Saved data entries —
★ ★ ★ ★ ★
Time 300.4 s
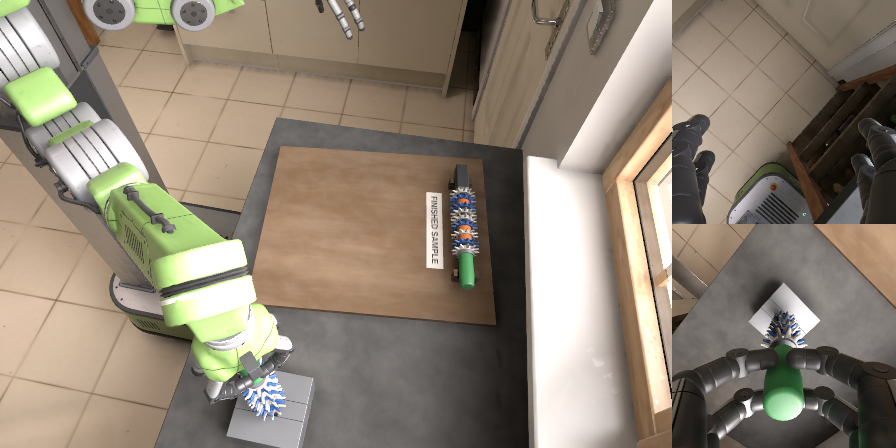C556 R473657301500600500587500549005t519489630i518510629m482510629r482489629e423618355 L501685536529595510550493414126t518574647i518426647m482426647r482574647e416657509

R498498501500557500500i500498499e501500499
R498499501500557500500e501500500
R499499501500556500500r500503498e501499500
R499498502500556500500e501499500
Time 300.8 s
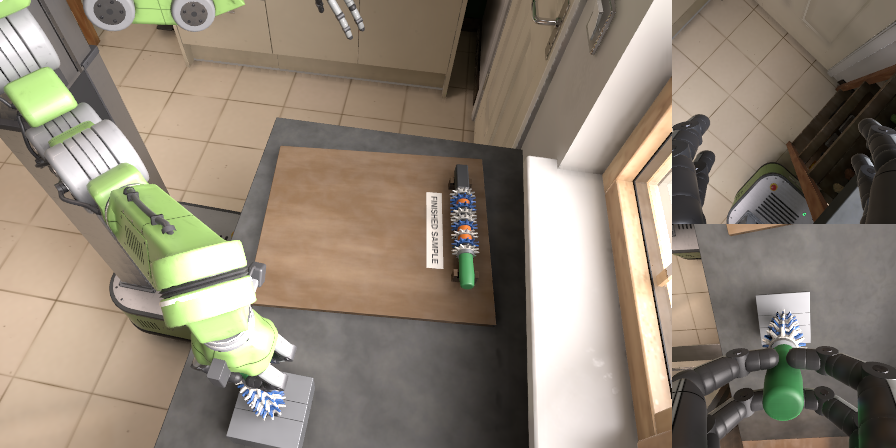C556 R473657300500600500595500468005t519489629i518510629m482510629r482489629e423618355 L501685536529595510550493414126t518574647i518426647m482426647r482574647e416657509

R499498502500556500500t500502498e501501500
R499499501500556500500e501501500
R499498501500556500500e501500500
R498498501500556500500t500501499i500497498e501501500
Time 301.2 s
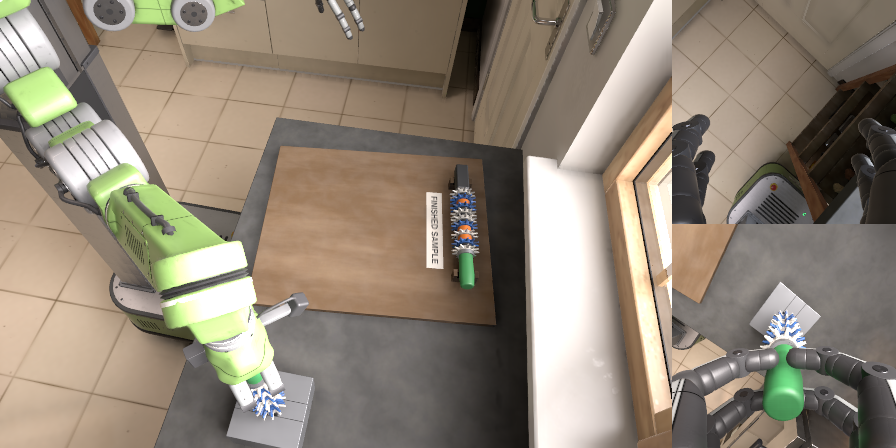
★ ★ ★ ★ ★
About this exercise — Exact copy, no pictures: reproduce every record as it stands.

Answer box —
Time 300.4 s
C556 R473657301500600500587500549005t519489630i518510629m482510629r482489629e423618355 L501685536529595510550493414126t518574647i518426647m482426647r482574647e416657509

R498498501500557500500i500498499e501500499
R498499501500557500500e501500500
R499499501500556500500r500503498e501499500
R499498502500556500500e501499500
Time 300.8 s
C556 R473657300500600500595500468005t519489629i518510629m482510629r482489629e423618355 L501685536529595510550493414126t518574647i518426647m482426647r482574647e416657509

R499498502500556500500t500502498e501501500
R499499501500556500500e501501500
R499498501500556500500e501500500
R498498501500556500500t500501499i500497498e501501500
Time 301.2 s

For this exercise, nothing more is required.